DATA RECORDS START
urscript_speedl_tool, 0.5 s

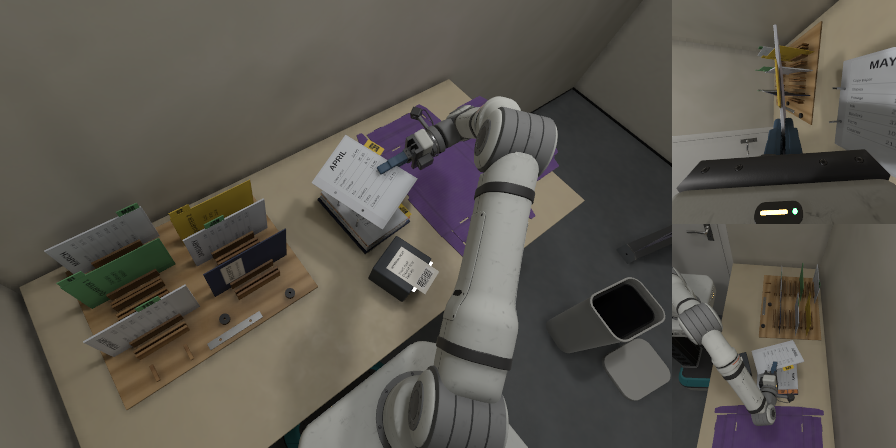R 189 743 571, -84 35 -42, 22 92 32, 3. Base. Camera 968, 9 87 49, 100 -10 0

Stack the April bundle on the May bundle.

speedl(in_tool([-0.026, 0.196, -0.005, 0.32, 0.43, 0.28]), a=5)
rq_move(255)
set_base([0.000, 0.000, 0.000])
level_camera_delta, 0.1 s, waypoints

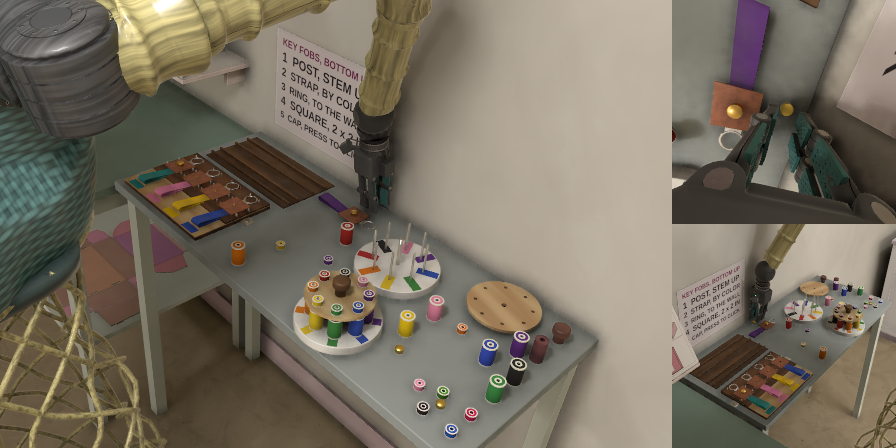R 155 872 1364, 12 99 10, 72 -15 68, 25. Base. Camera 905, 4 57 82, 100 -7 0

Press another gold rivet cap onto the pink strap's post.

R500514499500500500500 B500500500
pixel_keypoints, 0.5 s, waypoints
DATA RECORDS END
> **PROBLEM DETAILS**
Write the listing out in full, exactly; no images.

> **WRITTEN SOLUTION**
urscript_speedl_tool, 0.5 s

R 189 743 571, -84 35 -42, 22 92 32, 3. Base. Camera 968, 9 87 49, 100 -10 0

Stack the April bundle on the May bundle.

speedl(in_tool([-0.026, 0.196, -0.005, 0.32, 0.43, 0.28]), a=5)
rq_move(255)
set_base([0.000, 0.000, 0.000])
level_camera_delta, 0.1 s, waypoints

R 155 872 1364, 12 99 10, 72 -15 68, 25. Base. Camera 905, 4 57 82, 100 -7 0

Press another gold rivet cap onto the pink strap's post.

R500514499500500500500 B500500500
pixel_keypoints, 0.5 s, waypoints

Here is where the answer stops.